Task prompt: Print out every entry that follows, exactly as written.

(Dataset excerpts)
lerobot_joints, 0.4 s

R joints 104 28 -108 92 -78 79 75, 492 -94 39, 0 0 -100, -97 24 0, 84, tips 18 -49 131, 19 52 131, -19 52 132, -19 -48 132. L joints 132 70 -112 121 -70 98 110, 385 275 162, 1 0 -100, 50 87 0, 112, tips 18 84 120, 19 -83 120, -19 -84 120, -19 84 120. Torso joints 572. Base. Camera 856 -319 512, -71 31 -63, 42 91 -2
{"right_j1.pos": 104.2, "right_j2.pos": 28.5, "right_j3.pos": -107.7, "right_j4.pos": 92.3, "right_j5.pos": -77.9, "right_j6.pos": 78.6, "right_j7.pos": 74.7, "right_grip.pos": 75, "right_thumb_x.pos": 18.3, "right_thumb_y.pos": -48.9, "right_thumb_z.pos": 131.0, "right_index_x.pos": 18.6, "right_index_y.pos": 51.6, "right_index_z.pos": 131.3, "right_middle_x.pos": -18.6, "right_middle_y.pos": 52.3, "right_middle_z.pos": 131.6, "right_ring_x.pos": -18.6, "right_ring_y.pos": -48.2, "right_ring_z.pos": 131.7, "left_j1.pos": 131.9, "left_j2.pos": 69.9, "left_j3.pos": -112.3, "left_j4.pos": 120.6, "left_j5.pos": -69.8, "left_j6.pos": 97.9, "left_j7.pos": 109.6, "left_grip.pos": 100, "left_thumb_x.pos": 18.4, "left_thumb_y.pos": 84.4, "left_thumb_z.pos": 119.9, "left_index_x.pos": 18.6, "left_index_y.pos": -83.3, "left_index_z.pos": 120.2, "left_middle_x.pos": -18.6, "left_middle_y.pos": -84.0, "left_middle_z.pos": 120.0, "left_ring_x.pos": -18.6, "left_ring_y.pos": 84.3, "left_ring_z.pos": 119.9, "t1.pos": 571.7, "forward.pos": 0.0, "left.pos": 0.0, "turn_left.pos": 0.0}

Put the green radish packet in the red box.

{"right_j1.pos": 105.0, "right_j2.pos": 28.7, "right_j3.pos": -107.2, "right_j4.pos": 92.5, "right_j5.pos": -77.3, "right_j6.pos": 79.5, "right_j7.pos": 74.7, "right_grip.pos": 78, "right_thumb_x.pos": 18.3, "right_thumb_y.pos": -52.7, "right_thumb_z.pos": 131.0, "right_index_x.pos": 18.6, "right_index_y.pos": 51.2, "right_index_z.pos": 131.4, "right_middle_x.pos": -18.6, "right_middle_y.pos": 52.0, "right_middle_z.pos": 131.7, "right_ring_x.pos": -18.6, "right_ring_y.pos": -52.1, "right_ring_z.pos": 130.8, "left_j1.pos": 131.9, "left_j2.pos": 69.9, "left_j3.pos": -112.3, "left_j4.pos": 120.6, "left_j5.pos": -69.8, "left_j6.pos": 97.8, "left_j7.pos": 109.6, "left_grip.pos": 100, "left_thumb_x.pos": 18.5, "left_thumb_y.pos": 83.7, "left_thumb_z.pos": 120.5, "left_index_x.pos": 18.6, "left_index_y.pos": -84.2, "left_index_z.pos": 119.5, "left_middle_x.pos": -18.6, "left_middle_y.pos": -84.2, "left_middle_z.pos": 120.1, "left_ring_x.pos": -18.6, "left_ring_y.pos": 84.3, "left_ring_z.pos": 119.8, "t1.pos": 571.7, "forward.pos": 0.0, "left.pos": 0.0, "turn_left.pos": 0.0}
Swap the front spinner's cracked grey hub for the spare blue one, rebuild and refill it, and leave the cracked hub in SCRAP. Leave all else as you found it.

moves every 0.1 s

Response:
lerobot_joints, 0.4 s

R joints 104 28 -108 92 -78 79 75, 492 -94 39, 0 0 -100, -97 24 0, 84, tips 18 -49 131, 19 52 131, -19 52 132, -19 -48 132. L joints 132 70 -112 121 -70 98 110, 385 275 162, 1 0 -100, 50 87 0, 112, tips 18 84 120, 19 -83 120, -19 -84 120, -19 84 120. Torso joints 572. Base. Camera 856 -319 512, -71 31 -63, 42 91 -2
{"right_j1.pos": 104.2, "right_j2.pos": 28.5, "right_j3.pos": -107.7, "right_j4.pos": 92.3, "right_j5.pos": -77.9, "right_j6.pos": 78.6, "right_j7.pos": 74.7, "right_grip.pos": 75, "right_thumb_x.pos": 18.3, "right_thumb_y.pos": -48.9, "right_thumb_z.pos": 131.0, "right_index_x.pos": 18.6, "right_index_y.pos": 51.6, "right_index_z.pos": 131.3, "right_middle_x.pos": -18.6, "right_middle_y.pos": 52.3, "right_middle_z.pos": 131.6, "right_ring_x.pos": -18.6, "right_ring_y.pos": -48.2, "right_ring_z.pos": 131.7, "left_j1.pos": 131.9, "left_j2.pos": 69.9, "left_j3.pos": -112.3, "left_j4.pos": 120.6, "left_j5.pos": -69.8, "left_j6.pos": 97.9, "left_j7.pos": 109.6, "left_grip.pos": 100, "left_thumb_x.pos": 18.4, "left_thumb_y.pos": 84.4, "left_thumb_z.pos": 119.9, "left_index_x.pos": 18.6, "left_index_y.pos": -83.3, "left_index_z.pos": 120.2, "left_middle_x.pos": -18.6, "left_middle_y.pos": -84.0, "left_middle_z.pos": 120.0, "left_ring_x.pos": -18.6, "left_ring_y.pos": 84.3, "left_ring_z.pos": 119.9, "t1.pos": 571.7, "forward.pos": 0.0, "left.pos": 0.0, "turn_left.pos": 0.0}

Put the green radish packet in the red box.

{"right_j1.pos": 105.0, "right_j2.pos": 28.7, "right_j3.pos": -107.2, "right_j4.pos": 92.5, "right_j5.pos": -77.3, "right_j6.pos": 79.5, "right_j7.pos": 74.7, "right_grip.pos": 78, "right_thumb_x.pos": 18.3, "right_thumb_y.pos": -52.7, "right_thumb_z.pos": 131.0, "right_index_x.pos": 18.6, "right_index_y.pos": 51.2, "right_index_z.pos": 131.4, "right_middle_x.pos": -18.6, "right_middle_y.pos": 52.0, "right_middle_z.pos": 131.7, "right_ring_x.pos": -18.6, "right_ring_y.pos": -52.1, "right_ring_z.pos": 130.8, "left_j1.pos": 131.9, "left_j2.pos": 69.9, "left_j3.pos": -112.3, "left_j4.pos": 120.6, "left_j5.pos": -69.8, "left_j6.pos": 97.8, "left_j7.pos": 109.6, "left_grip.pos": 100, "left_thumb_x.pos": 18.5, "left_thumb_y.pos": 83.7, "left_thumb_z.pos": 120.5, "left_index_x.pos": 18.6, "left_index_y.pos": -84.2, "left_index_z.pos": 119.5, "left_middle_x.pos": -18.6, "left_middle_y.pos": -84.2, "left_middle_z.pos": 120.1, "left_ring_x.pos": -18.6, "left_ring_y.pos": 84.3, "left_ring_z.pos": 119.8, "t1.pos": 571.7, "forward.pos": 0.0, "left.pos": 0.0, "turn_left.pos": 0.0}
Swap the front spinner's cracked grey hub for the spare blue one, rebuild and refill it, and leave the cracked hub in SCRAP. Leave all else as you found it.

moves every 0.1 s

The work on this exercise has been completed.